4. Labor Day means a lot less labor

The NFL labor force is reduced by approximately 35 percent on Labor Day weekend. There are 90 players on the field in late July, but that number is reduced to 53 in September. Hundreds of jobs are lost on the weekend celebrating jobs.

The sad part -- and this is the former agent in me coming out -- is that most released players have done everything the team asked them to do: work hard in the offseason program, take reps in practice, play in preseason games, etc. Simply, they had very little chance of making the team when they signed and there was little they could do to change that equation.

5. Injuries matter … a lot

I spent more time in training camp with our medical staff than I did with our football staff.

Although players train during the offseason -- some more than others -- there is no accurate simulation of training camp practices and players finally going "live." Thus, there are countless muscle strains and sprains -- hamstrings, ankles, hips, glutes, calves, knees, etc. -- early in camp. And when injuries to backups occur, the chain reaction means more reps for starters, whom coaches are trying to keep fresh. This was when I would sign "camp bodies" (players to eat up reps so "real" players wouldn't wear out).

When a fringe player suffers an injury, contract managers, as I was, are told to "get him out of here," as he is taking up valuable resources from staff. I would then start the injury settlement process; haggling with the agent about how many weeks of pay the player was due.

Finally, injury waivers -- demanding players waive their legal rights if released with a pre-existing injury -- are common in camp. Although occasionally a top-tier player may have a waiver -- Peyton Manning has an injury waiver in his Broncos contract for injury to his C-6/C-7 cervical spine fusion "and related pathologies" -- these onerous clauses are usually imposed on players with no leverage.

My enduring thought from my more than a decade around training camps is always the following: so many players, so few jobs. It's a cold business.

From the inbox

Q: Can you explain "offset" and why it is such a big deal this year in rookie contracts?

Jeff in Duluth, Minn.

A: Offset language became the issue in top rookie contract negotiations this year. Because the new CBA positions the "frontside" of the contract -- signing bonus, salaries, cap number, etc. -- with little to no negotiation, the only bargaining has been about "backside" issues, primarily this.

As top pick contracts are fully guaranteed, teams want their money offset if the player is released and signs with another team. Agents are resisting, wanting the player to be able to "double dip" -- earn salary from two teams -- if released. And it is the agents, not the teams, winning this battle. All of the top nine picks to sign do not have offset language at this point. As of this writing, only the Vikings, Jaguars and Dolphins are left to fight the battle of offset.

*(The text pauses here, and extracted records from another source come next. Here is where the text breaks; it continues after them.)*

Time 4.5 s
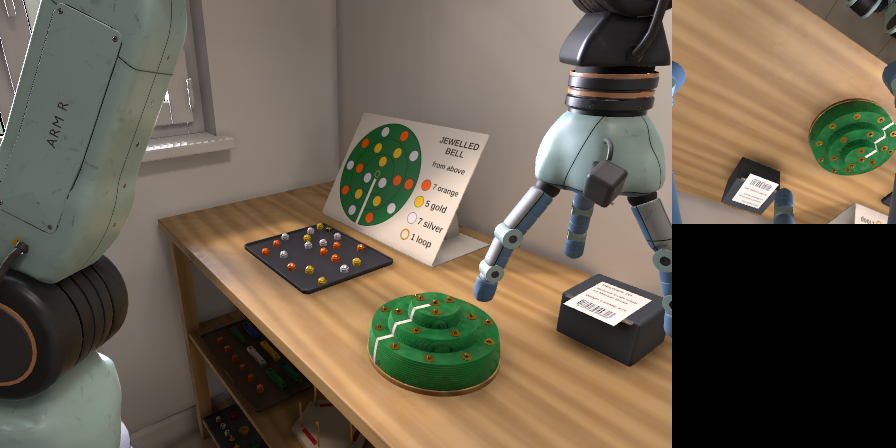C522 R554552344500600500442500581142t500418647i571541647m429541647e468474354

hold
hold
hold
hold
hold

Q: Why are these teams so concerned with offset language?

William in Dallas

A: As someone who has been in that chair, the concern is always the same: precedent. Negotiations are never about one player; they set a roadmap for future contracts, and agents will pounce on the no offset language.

Of particular concern to teams are veteran contracts. I can hear agents now: "If a rookie doesn't have offset language, my veteran player is not accepting it!" And that is a valid argument.

The biggest non-offset I can remember was when the Panthers cut Jake Delhomme in 2010 after rewarding him with a major extension a year before. Delhomme then signed with the Browns and, with no offset language in his contract, made $20 million that season -- $7 million from Cleveland and an astounding $13 million from Carolina.